Lord George Murray, bleeding from half a dozen wounds, took advantage of the fact that Cumberland could use neither his artillery nor his infantry without risk to his own pursuing cavalry and organized the shattered clans into a defensive retreat along the road to Inverness. The prince, disoriented and in shock over the carnage he had witnessed, rode among the men crying for their forgiveness. A bare-armed, blood-streaked clansman, responding to a sharp command from Lord George, seized the prince’s horse by the reins and led it off the field before its sobbing rider came to harm.

There were still sporadic pockets of fighting taking place on some parts of the moor, but the battle was over. The government soldiers, having been so recently terrified for their own lives, took out their revenge in a frenzy of blood-lust. They did not allow the Jacobites to withdraw peaceably with their wounded, but followed the express orders of their commanding officers to pursue and slaughter not only the fleeing rebels but those who lay wounded and defenseless on the field.

Clansmen who could still stand and fight did so; a hundred or more spread themselves across the road, their swords raised to ward off the advancing flood of dragoons. Alexander Cameron and the MacGillivray were among them, both men bloodied almost beyond recognition, but too maddened by rage and despair to worry if the blood was their own or belonged to their slain enemies.

The first wave of dragoons was repelled with shocking ferocity. They persisted, however, and, one by one, the Jacobites fell or were driven back. Wounded, cornered against a low stone wall, and surrounded by a score of grinning redcoats, the fair-haired MacGillivray seized up the broken axle of one of the ammunition carts and managed to break the heads of seven of his attackers before they brought him down. Encouraged by their senior officer, the remaining cavalrymen proceeded to stab and mutilate the valiant captain of Clan Chattan, so bloodying themselves in the process they looked more like butchers than soldiers.

Alex, seeing what had happened to the brave MacGillivray, launched himself at the circle of dragoons, severing the head cleanly off the shoulders of the first man he encountered, then swinging his broadsword back to split into the chest of another.

Major Hamilton Garner was slow to recognize the bloodied and powder-blackened features of the swordwielding madman who carved a swath into the ring of dragoons. Two more of his men lay writhing and limbless on the ground before Garner screamed the order for his men to put up their weapons and stand aside.

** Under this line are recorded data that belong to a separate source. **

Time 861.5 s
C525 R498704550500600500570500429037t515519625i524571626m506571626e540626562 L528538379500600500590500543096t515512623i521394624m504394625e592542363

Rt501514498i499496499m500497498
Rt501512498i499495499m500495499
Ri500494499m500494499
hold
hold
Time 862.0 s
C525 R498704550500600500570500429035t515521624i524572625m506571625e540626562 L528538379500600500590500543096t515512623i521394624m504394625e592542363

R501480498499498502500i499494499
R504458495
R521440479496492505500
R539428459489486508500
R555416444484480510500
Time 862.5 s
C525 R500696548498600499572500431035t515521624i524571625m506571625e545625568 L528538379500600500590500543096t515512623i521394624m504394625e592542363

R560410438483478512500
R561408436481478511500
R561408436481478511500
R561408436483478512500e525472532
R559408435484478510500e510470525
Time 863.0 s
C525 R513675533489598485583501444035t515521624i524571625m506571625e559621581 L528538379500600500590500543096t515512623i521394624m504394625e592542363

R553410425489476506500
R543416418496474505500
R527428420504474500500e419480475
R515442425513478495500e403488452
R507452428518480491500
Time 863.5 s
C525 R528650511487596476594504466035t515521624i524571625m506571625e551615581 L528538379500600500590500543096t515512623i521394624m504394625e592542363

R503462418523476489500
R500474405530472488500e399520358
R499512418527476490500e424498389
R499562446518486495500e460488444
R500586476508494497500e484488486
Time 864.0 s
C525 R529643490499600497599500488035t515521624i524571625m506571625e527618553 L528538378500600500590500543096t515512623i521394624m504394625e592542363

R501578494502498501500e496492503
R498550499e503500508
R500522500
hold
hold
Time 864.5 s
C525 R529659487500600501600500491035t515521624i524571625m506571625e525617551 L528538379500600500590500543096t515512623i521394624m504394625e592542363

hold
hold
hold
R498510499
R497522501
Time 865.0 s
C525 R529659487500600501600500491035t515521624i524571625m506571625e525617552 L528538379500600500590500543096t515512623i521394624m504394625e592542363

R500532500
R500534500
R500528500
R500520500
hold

Alex whirled around, the hilt of his sword grasped in both crimson fists, his eyes black and wild with hatred. Sweat and blood streamed from his brow in torrents; he was cut and bleeding from his arms, legs, chest, and back. His ears still rang with the insanity of battle, but Garner’s shout had somehow penetrated the murderous rage and scratched along his spine like a shard of broken glass.

“Cameron … you bastard.” Garner circled slowly, his saber gleaming dully against the gray sky. “I told you we would meet again one day. I told you we would fight again … to the death this time.”

The major lunged suddenly, his saber slashing in a blur. Alex deflected it to one side in a ringing shriek of steel, spinning with the lethal grace of a dancer to easily avoid a second deadly thrust.

“You haven’t lost your touch, I see.” Garner rasped, pleased to find there was still enough fight left in his adversary to make for an interesting rematch.

“And you are still the same pompous, strutting peacock you were in Derby, Major.” Alex snarled, wary of the nine dragoons who were fanning out behind their major and moving stealthily to encircle the two adversaries “You have trained your animals well. Taking no chances on another loss, I see?”